[HN Gopher] GPU Architecture Types Explained
       ___________________________________________________________________
        
       GPU Architecture Types Explained
        
       Author : asicsp
       Score  : 111 points
       Date   : 2021-07-20 13:50 UTC (9 hours ago)
        
 (HTM) web link (rastergrid.com)
 (TXT) w3m dump (rastergrid.com)
        
       | Pieman103021 wrote:
       | Archived link -
       | https://web.archive.org/web/20210720135744/https://rastergri...
        
       | nspattak wrote:
       | apparently the poor web site felt some of the infinite hacker
       | news exposure love :)
        
       | dragontamer wrote:
       | This seems like a misnomer. This seems more like rendering API
       | architectures more so than GPU-architecture.
       | 
       | Which is still important: Immediate mode vs Tile-based is a big
       | shift in overall style. And GPU-hardware is designed for
       | particular software architectures (because the CPU will be
       | inevitably invoking calls in a certain pattern).
       | 
       | But it'd probably be more accurate to call this blogpost
       | "Rendering Architecture Types Explained" moreso than "GPU
       | Architecture". A modern GPU running DirectX 9.0 or OpenGL 2.0
       | would still be immediate mode for example.
        
         | [deleted]
        
         | oflordal wrote:
         | No, this is about HW architectures. While they are likely
         | evolving towards one a other there are tile based (like
         | Imagination and ARM Mali) And immediate mode (Nvidia AMD) that
         | both implement the same APIs (OpenGL, Vulkan etc). All these HW
         | architectures are modern and in use.
        
           | opencl wrote:
           | Basically all modern GPU architectures implement tiled
           | rasterization. NVIDIA has been doing it since Maxwell (2014)
           | and AMD has been doing it since Vega (2017). Even Intel has
           | been doing it for a few years now starting with their Gen 11
           | (2019) GPUs.
        
             | Arelius wrote:
             | Those are going to require some serious citations. I'm
             | quite sure most desktop GPUs don't run as tiled renderers
             | at least under normal circumstances.
        
               | brigade wrote:
               | Section 5.2 of Intel's Gen11 architecture manual [1]
               | 
               | (yes, PTBR is only enabled on passes the driver thinks
               | will benefit from it)
               | 
               | [1] https://software.intel.com/content/dam/develop/extern
               | al/us/e...
        
               | ryuuchin wrote:
               | > Specifically, Maxwell and Pascal use tile-based
               | immediate-mode rasterizers that buffer pixel output,
               | instead of conventional full-screen immediate-mode
               | rasterizers.
               | 
               | https://www.realworldtech.com/tile-based-rasterization-
               | nvidi...
               | 
               | He describes it as "tile-based immediate mode" in the
               | article and the video should go into more detail about
               | it. It's been a while since I watched it.
        
               | cma wrote:
               | The parent article already discusses that article, saying
               | those GPUs don't use TBR in areas where the primitive
               | count is too high or something:
               | 
               | > Another class of hybrid architecture is one that is
               | often referred to as tile-based immediate-mode rendering.
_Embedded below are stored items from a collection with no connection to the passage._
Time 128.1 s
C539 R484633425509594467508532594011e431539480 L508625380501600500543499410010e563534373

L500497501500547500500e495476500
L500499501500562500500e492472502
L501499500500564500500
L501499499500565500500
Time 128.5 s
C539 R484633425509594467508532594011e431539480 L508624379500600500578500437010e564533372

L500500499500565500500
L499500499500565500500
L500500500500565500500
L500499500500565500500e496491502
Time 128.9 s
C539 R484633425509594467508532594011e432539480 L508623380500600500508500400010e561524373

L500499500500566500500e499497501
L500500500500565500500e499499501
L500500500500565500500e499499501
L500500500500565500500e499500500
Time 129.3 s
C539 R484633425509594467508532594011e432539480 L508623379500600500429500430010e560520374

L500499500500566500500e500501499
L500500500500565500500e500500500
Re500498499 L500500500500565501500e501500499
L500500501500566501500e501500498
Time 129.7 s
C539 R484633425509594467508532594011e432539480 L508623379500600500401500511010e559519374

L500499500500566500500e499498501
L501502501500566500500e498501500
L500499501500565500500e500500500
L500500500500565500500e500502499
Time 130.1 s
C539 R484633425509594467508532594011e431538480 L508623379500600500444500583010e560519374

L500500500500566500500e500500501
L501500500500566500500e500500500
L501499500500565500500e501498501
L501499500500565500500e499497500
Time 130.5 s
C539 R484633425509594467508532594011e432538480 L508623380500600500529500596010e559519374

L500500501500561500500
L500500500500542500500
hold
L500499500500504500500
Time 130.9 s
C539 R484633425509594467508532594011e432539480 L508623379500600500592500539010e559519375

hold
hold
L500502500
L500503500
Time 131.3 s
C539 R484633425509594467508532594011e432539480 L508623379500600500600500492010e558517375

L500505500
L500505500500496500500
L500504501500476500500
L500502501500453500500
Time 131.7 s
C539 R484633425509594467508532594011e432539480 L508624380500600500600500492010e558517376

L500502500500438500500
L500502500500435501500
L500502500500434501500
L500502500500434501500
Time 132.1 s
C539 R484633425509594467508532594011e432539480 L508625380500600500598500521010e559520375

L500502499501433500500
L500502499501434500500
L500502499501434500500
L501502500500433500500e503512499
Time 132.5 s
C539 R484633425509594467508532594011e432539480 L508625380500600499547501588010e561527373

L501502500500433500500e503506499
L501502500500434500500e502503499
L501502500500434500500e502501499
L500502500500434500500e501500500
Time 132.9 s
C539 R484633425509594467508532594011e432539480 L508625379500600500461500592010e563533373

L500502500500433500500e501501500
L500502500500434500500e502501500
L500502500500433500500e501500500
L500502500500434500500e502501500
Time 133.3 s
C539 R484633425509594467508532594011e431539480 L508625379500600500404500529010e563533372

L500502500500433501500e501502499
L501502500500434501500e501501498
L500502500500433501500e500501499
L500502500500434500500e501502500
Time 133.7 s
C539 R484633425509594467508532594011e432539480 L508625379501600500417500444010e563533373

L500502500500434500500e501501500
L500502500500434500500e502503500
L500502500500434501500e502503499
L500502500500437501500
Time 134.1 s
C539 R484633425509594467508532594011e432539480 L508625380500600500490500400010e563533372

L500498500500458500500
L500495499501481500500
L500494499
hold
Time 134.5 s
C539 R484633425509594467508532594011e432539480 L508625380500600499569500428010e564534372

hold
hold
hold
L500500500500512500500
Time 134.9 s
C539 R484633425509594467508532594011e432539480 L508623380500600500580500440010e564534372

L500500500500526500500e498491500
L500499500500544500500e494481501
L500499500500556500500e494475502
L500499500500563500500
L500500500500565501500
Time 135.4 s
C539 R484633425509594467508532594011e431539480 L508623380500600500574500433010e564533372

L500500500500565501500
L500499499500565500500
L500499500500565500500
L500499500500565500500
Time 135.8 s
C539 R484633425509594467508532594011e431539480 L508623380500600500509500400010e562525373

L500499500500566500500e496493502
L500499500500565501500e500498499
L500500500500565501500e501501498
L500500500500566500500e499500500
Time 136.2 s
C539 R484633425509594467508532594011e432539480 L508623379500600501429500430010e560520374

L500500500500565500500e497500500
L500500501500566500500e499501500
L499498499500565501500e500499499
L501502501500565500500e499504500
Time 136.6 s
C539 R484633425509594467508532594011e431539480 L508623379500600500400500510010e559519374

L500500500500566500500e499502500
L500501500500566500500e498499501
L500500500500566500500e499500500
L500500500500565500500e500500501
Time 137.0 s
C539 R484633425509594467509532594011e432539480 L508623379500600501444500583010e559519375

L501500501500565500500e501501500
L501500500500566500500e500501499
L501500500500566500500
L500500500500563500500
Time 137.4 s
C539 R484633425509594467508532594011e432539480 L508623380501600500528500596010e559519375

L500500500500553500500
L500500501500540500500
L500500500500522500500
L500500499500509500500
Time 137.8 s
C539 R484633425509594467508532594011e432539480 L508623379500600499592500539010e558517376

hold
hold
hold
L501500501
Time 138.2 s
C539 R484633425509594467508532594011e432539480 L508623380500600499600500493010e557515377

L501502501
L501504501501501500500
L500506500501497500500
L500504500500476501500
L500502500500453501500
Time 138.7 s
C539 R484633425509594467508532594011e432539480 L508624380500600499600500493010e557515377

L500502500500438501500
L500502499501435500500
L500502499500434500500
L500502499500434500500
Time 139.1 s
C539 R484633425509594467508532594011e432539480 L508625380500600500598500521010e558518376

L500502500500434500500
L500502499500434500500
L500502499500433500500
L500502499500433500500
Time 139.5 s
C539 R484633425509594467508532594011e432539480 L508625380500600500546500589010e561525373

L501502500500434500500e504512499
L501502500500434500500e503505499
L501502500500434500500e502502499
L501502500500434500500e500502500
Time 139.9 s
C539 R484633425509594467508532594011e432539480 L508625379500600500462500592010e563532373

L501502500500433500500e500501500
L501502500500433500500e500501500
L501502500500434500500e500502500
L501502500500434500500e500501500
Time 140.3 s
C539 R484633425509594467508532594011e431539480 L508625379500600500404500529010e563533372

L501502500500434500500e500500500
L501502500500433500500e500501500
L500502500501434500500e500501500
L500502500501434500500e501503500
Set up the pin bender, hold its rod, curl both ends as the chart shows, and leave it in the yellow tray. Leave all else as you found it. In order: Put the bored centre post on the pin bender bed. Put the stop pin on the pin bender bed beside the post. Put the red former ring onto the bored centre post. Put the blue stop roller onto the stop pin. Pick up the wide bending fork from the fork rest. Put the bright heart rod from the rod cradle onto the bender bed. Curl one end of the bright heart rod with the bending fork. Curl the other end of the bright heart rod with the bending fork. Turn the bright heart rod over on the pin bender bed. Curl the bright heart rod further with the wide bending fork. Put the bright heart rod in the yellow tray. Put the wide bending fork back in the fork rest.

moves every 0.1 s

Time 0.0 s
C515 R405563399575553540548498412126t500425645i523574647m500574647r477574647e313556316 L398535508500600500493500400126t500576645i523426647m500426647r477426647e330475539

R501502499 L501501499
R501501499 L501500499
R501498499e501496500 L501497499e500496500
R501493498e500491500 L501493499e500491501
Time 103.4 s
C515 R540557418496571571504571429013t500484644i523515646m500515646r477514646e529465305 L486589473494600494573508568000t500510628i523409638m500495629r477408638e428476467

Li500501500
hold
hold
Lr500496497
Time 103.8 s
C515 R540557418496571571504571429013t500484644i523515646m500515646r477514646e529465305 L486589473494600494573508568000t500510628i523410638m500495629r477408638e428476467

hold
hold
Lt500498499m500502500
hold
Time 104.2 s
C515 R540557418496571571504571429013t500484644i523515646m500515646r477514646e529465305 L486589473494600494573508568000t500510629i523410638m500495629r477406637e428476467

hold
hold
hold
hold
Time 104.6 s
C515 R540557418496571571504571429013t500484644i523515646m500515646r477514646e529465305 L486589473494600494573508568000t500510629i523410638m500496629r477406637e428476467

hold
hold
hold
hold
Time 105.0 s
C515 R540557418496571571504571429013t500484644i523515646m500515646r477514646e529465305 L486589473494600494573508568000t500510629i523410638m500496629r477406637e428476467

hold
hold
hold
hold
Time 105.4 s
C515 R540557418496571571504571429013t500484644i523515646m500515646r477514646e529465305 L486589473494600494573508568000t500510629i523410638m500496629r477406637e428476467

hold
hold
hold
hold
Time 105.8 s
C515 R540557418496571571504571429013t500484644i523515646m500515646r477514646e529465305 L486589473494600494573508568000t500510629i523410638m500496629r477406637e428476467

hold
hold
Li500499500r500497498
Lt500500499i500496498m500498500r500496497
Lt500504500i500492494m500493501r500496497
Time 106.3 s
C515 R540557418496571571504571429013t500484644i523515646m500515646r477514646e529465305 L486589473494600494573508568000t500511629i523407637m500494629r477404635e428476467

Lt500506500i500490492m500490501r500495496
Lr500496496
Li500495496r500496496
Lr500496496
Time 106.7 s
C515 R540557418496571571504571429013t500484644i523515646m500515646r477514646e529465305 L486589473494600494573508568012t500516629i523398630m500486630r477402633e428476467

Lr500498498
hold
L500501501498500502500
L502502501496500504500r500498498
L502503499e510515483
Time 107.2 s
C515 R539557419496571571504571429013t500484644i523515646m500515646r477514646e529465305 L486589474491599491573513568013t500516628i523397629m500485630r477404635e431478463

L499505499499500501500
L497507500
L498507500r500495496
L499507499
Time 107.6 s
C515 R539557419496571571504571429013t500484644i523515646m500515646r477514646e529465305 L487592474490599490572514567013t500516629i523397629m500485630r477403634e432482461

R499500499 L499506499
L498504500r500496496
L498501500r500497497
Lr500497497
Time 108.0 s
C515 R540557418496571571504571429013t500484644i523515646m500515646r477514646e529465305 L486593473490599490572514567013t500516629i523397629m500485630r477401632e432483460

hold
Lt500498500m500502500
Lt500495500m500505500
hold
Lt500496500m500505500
               | As dissected in this article[1], this hybrid architecture
               | is used since NVIDIA's Maxwell GPUs. Does that mean that
               | this architecture is like a TBR one, or that it shares
               | all benefits of both worlds? Well, not really...
               | 
               | What the article and the video fails to show is what
               | happens when you increase the primitive count.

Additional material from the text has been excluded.